For a full list of BASHing data blog posts see the index page.
Comparing strings more clearly
In a recent data audit, field 19 of a TSV contained a scientific name, and field 20 contained another version of the name plus the scientific authority for that name. In most cases the two name versions were the same, like this:
Anadyomene stellata Anadyomene stellata (Wulfen) C.Agardh
In other cases the two versions weren't the same.
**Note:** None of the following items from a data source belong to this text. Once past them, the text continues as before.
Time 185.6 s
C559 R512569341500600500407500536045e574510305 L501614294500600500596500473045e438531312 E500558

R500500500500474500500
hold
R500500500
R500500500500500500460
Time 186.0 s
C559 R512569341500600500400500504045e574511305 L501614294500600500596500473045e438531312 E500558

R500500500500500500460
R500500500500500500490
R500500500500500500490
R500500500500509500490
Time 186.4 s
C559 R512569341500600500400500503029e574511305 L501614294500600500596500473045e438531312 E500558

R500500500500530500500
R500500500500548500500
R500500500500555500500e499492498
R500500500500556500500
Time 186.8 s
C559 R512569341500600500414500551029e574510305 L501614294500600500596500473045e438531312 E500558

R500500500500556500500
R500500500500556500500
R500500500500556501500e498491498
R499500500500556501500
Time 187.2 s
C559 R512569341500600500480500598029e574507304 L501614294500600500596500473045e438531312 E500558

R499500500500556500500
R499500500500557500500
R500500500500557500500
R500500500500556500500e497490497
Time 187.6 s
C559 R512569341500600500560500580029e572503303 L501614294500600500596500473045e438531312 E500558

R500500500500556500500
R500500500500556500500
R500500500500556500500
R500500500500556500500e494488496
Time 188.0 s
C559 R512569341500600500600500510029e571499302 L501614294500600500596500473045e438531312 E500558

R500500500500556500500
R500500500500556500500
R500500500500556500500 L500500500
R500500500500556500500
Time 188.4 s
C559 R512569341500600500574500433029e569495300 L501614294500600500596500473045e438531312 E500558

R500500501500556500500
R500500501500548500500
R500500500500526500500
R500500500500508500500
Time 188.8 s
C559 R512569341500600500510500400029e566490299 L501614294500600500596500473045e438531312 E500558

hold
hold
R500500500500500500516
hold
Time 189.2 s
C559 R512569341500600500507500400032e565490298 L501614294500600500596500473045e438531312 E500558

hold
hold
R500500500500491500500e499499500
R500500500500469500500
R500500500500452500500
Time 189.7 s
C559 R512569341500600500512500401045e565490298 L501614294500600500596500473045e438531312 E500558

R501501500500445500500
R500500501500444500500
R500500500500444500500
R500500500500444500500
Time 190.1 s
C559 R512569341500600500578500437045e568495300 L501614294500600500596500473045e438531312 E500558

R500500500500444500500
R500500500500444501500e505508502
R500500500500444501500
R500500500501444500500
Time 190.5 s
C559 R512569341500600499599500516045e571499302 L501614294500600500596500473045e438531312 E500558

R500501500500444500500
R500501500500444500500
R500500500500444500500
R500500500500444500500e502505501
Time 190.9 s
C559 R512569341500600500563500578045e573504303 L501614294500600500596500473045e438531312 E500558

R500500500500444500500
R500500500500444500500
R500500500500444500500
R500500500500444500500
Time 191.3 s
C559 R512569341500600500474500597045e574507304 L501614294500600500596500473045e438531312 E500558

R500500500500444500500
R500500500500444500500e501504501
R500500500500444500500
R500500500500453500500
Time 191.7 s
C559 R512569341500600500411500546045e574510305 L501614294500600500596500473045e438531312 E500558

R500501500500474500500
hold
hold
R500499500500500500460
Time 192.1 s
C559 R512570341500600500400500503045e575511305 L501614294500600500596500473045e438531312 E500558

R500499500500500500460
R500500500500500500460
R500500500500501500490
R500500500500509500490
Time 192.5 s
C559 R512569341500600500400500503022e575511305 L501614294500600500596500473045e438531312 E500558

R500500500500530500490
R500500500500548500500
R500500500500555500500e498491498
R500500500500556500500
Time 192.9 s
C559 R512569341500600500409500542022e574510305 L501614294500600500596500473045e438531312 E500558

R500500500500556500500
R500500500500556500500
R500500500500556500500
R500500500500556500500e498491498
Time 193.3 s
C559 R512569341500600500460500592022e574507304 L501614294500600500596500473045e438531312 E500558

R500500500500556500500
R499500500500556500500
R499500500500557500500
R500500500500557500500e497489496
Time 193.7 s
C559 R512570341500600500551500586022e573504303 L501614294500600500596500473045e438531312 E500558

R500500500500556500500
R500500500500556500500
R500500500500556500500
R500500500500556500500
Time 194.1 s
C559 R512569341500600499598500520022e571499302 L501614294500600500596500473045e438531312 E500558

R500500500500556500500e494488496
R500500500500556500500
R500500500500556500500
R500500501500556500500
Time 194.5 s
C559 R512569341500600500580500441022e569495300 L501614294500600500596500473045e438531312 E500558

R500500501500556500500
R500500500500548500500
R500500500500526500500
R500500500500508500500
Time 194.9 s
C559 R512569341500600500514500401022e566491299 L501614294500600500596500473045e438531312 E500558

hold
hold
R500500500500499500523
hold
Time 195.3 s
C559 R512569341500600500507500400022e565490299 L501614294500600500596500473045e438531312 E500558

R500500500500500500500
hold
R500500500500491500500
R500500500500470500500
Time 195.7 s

Sometimes the species or subspecies names differed, sometimes the genus names and sometimes both:
Ceramium fastigiatum Ceramium cimbricum H.E.Petersen
Codium fragile subsp. tomentosoides
Codium fragile subsp. fragile (Suringar) Hariot
Boergeseniella thuyoides Vertebrata thuyoides (Harvey) Kuntze
Acrosorium uncinatum Cryptopleura ramosa (Hudson) L.Newton
I used AWK to select out the field 19/field 20 pairs where the names differed. To demonstrate this command I'll use a simplified TSV called "demo", with fake scientific names:
ID | Name | Alt_name+authority |
001 | Primium vulgare | Secundum vulgare Müller |
002 | Primium | Primium De Blas |
003 | Trivius latum scotensis | Trivius latus scotensis Baker |
004 | Primia | Primium De Blas |
005 | Secundum vulgare | Secundum vulgare Müller |
006 | Primia vulgaris | Secundum vulgare Müller |
007 | Trivius latus scotensis | Trivius latus scotensis Baker |
008 | Primium latum scotense | Trivius latus scotensis Baker |
awk -F"\t" 'NR>1 {n=split($2,a," "); split($3,b," "); \
for (i=1;i<=n;i++) if (a[i] != b[i]) {print; next}}' demo
Core parts of this command are explained below.
AWK users may be wondering why I didn't just test the longer field to see if it matched the shorter field, like this: $3 !~ $2. That's OK for strings with only alphanumeric charcters, but the matching will throw fatal errors if the shorter string contains something that looks like an invalid range expression or an incompletely round-bracketed one. It will also return a non-match if the shorter field contains "*". The command I used is longer but safer.
This worked fine, but it didn't tell me which of the names were different. A bit of tinkering with AWK led me to a nice couple of solutions. The first method selects the lines with name changes and colorises the "before" and "after" words:
awk -F"\t" 'NR>1 {n=split($2,a," "); split($3,b," "); \
for (i=1;i<=n;i++) {if (a[i] != b[i]) \
{sub(a[i],"\033[1;31m"a[i]"\033[0m",$2); \
sub(b[i],"\033[1;31m"b[i]"\033[0m",$3)}}} /\033/' \
OFS=" | " demo
There are two condition-action parts to the command. The main one (inside the 3 nested curly brackets) has NR>1 its condition, so it only applies to lines after the header.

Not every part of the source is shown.